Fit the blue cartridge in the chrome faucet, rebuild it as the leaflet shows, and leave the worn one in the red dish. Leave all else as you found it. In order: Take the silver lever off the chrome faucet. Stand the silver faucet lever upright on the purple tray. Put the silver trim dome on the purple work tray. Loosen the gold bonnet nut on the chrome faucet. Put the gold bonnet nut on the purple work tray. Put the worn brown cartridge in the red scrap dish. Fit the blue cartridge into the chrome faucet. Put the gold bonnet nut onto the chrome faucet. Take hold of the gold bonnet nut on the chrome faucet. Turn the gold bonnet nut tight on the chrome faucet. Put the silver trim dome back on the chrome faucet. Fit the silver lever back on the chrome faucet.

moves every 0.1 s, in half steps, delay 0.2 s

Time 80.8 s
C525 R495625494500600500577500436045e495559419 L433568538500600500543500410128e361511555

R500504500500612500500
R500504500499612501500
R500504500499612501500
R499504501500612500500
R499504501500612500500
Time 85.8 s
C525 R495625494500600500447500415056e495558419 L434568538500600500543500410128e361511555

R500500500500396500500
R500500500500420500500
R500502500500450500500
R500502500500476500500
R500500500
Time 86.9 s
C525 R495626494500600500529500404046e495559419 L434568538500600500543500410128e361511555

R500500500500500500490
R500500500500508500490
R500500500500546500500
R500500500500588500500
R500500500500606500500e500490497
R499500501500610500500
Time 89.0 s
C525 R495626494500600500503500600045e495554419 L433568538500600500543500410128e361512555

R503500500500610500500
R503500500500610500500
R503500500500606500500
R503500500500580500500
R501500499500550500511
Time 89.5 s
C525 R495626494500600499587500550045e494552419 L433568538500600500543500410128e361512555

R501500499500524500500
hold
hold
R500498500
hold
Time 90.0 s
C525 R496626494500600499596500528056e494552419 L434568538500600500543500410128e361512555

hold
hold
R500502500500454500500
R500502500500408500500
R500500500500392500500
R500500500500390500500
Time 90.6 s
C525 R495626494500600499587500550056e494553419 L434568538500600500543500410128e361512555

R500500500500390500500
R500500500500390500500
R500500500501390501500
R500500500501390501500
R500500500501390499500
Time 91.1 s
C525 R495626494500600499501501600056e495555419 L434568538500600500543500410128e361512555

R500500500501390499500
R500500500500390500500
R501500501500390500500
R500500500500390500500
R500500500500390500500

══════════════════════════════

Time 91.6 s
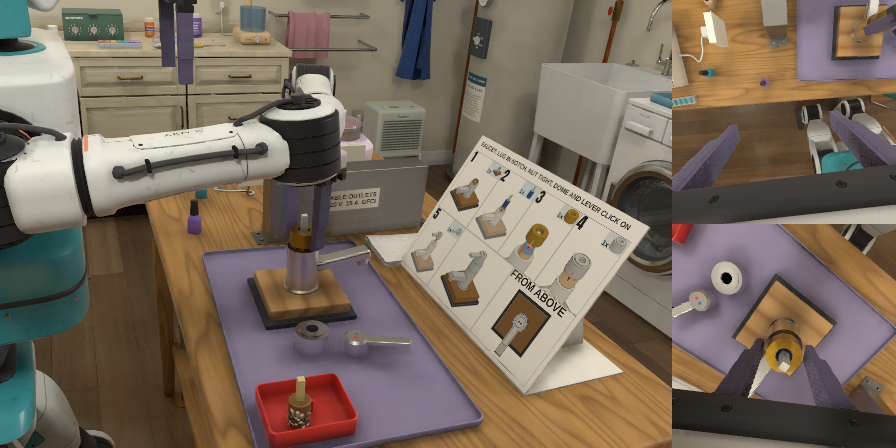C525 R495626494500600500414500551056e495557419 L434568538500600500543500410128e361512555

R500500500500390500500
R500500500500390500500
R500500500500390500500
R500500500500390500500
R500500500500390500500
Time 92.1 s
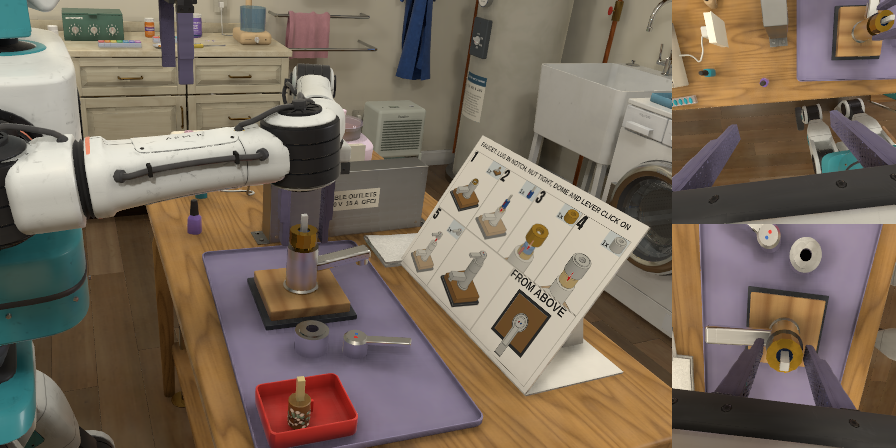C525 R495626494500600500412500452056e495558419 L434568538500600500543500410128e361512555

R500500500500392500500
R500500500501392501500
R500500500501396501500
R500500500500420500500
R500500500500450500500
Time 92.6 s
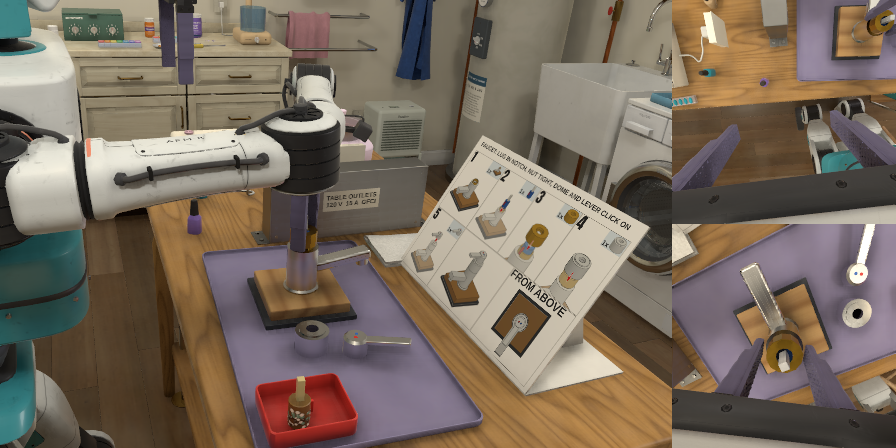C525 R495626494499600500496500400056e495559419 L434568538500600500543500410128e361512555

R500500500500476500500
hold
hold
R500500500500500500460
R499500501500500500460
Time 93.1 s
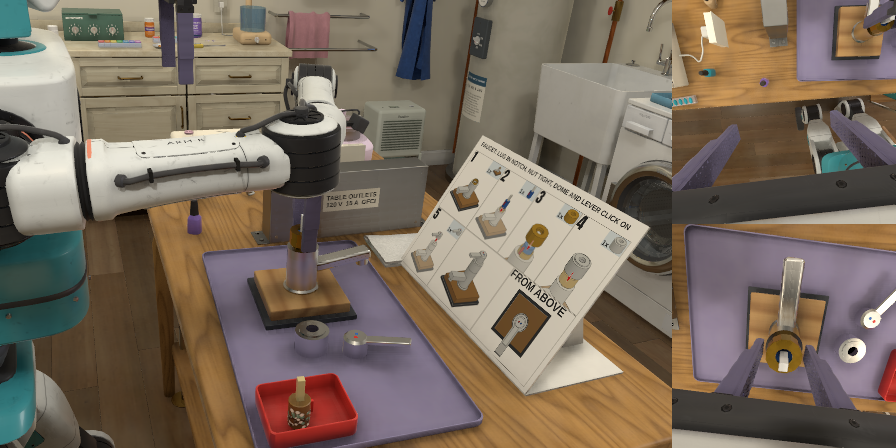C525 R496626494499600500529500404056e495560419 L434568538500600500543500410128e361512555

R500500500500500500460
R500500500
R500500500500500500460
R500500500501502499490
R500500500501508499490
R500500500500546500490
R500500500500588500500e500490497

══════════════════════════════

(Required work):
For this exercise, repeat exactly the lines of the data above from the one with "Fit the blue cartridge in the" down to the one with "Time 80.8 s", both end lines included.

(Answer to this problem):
Fit the blue cartridge in the chrome faucet, rebuild it as the leaflet shows, and leave the worn one in the red dish. Leave all else as you found it. In order: Take the silver lever off the chrome faucet. Stand the silver faucet lever upright on the purple tray. Put the silver trim dome on the purple work tray. Loosen the gold bonnet nut on the chrome faucet. Put the gold bonnet nut on the purple work tray. Put the worn brown cartridge in the red scrap dish. Fit the blue cartridge into the chrome faucet. Put the gold bonnet nut onto the chrome faucet. Take hold of the gold bonnet nut on the chrome faucet. Turn the gold bonnet nut tight on the chrome faucet. Put the silver trim dome back on the chrome faucet. Fit the silver lever back on the chrome faucet.

moves every 0.1 s, in half steps, delay 0.2 s

Time 80.8 s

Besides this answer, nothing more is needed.